Monday, September 11, 2006

[DVD] Green Tea (Lü Cha) (2003)

So Who's The Nerd Now?


The first movie I watched starring enigmatic Chinese actor Jiang Wen was during a business trip to KL, catching a show at KLCC before my late afternoon flight. In Warriors of Heaven and Earth, he donned a moustache and beard as the charismatic leader Lieutenant Li, in a movie which had great premise but a lousy story to tell. As for Zhao Wei, unless your head was buried in sand, you wouldn't have missed the era in the late 90s where she was bombarding television sets everywhere in her role as Little Sparrow in My Fair Princess Huan Zhu Ge Ge.

So I guess putting them together in a movie made it almost irresistible to not want to pick up this DVD. This was actually a precursor to their Warriors movie where they collaborated again, but in this modern setting, based upon a short story "Adiliya by the River" (what the heck is Adiliya?) by Jin Renshun, they star as a pair of wannabe lovers looking into exploring if they could be together.

Sweeping aside the age gap, this movie is one heck of a mindgame. It's frustrating at times as nothing actually happens, and the lead characters just sit around and talk about stuff absolutely not related to anything at all. Well, at least not directly related to what's happening on hand, but telling stories - we're sitting through a story with characters telling stories, fictional ones which doesn't really add depth to plot, or characterization. It's pretty strange stuff.

And strange are their characters too, with the only realistic moment is the beginning - if you're looking for a stranger in a cafe, and there are two ladies, who would you approach first, the hot one, or the plain looking one? Chen Mingliang (Jiang Wen) went for the jugular, but it was actually Wu Fang (Zhao Wei) who was his blind date. They don't start off well, and continued to bicker. One's become obsessive with her conservatism, while the latter is a serial blind-dater.

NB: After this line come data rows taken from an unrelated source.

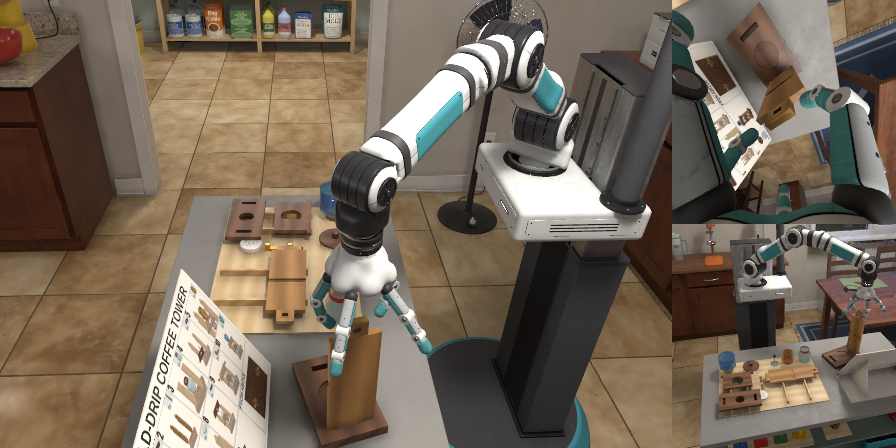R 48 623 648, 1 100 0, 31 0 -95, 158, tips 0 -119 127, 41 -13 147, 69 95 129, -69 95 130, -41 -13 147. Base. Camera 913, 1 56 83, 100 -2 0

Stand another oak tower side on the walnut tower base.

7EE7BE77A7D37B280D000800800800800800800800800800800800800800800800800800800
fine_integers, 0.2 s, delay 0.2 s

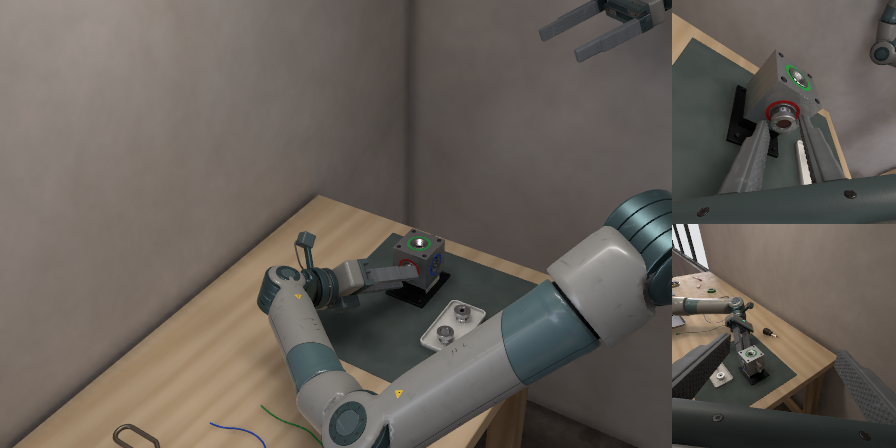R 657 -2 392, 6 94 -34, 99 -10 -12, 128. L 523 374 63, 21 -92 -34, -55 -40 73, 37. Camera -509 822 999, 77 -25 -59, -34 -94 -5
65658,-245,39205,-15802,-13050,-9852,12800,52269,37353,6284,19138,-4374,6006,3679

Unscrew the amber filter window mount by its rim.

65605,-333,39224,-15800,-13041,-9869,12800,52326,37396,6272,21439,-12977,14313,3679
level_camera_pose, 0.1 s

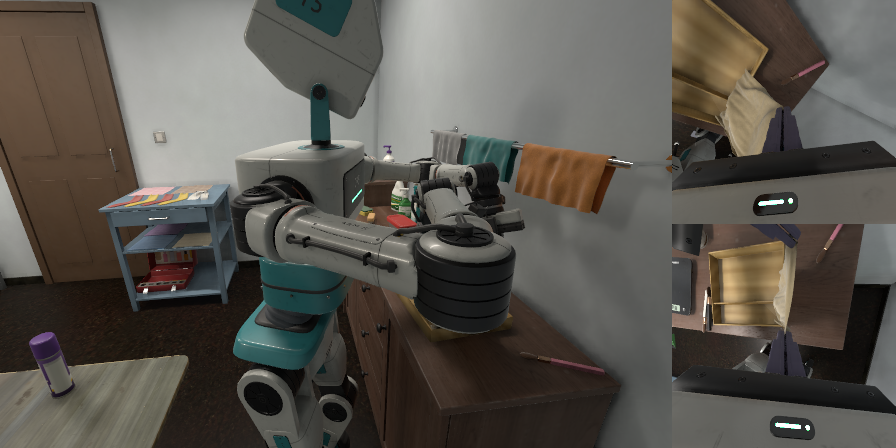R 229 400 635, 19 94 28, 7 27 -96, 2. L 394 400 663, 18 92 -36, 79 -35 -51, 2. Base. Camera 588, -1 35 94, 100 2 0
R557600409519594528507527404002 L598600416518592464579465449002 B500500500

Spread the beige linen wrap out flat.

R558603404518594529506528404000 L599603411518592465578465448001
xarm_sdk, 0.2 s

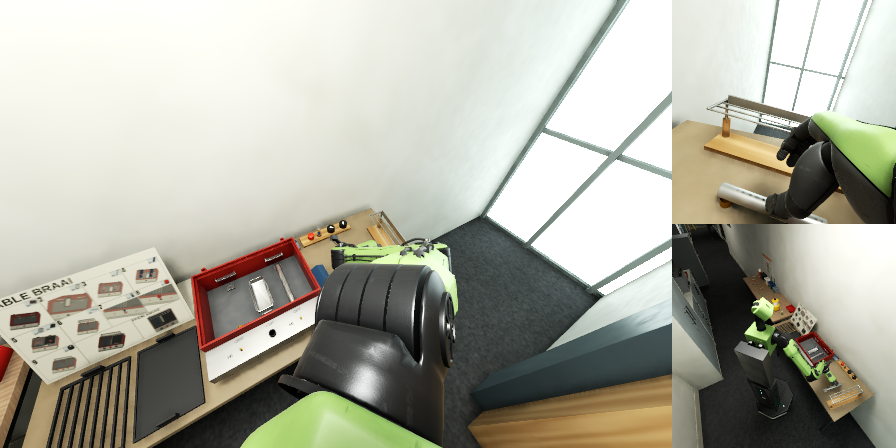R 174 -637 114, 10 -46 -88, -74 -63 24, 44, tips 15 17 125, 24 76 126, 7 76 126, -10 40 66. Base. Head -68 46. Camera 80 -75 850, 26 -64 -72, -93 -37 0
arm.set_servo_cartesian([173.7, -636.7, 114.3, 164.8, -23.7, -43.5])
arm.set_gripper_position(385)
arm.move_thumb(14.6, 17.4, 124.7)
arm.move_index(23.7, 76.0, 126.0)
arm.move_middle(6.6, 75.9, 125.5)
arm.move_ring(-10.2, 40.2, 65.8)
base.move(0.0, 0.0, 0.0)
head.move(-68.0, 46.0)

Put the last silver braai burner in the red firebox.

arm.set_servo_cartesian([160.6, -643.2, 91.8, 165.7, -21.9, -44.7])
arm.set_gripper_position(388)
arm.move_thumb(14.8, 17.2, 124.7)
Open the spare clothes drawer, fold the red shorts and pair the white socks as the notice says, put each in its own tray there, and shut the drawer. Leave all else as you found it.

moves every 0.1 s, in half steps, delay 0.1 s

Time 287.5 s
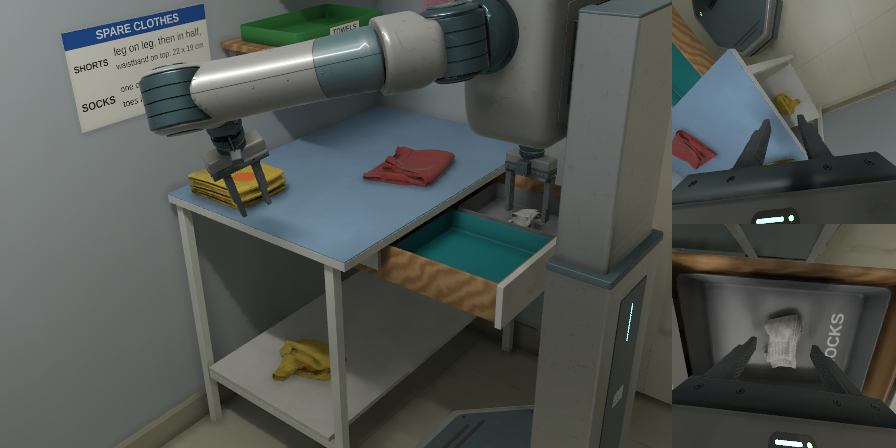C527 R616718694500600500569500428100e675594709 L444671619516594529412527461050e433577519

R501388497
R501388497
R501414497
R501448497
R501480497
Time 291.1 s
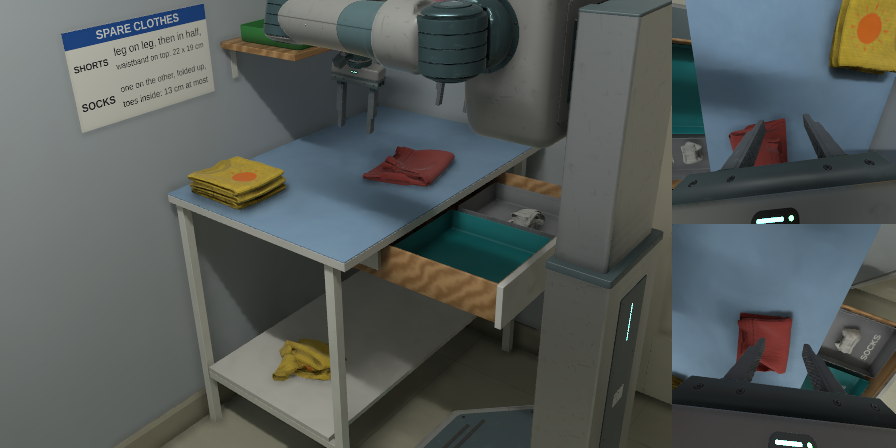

But there is more than meets the eye to Wu Fang, and herein lies the guesswork to decipher who she actually was, and the motivations behind what she is doing. You can boil it down to PMS, or to the wall being built around her heart, or to just plain old psychosis. Whatever the case is, it's about persistence and the relentless pursuit of who you like, and on the other side, to spice things up with playing coy, hard to get, and being more of a mysterious enigma.

Nothing much to take away in less than 90 minutes, except to admire the two lead's ability to act and play off each other, and Christopher Doyle's cinematography (he makes tea leaves in hot water so sexy), which is a bit of a waste in a movie lacking in strength of story. I hate to say this, but the repetitive score is a bit irritating.

Code 9 DVD contains zero extras. The sound was quite bad, with plenty of echo, like speaking in a vast enclosed space. The transfer was bearably decent, but the subtitles seemed to look as if it has its bottom thinly shaved off.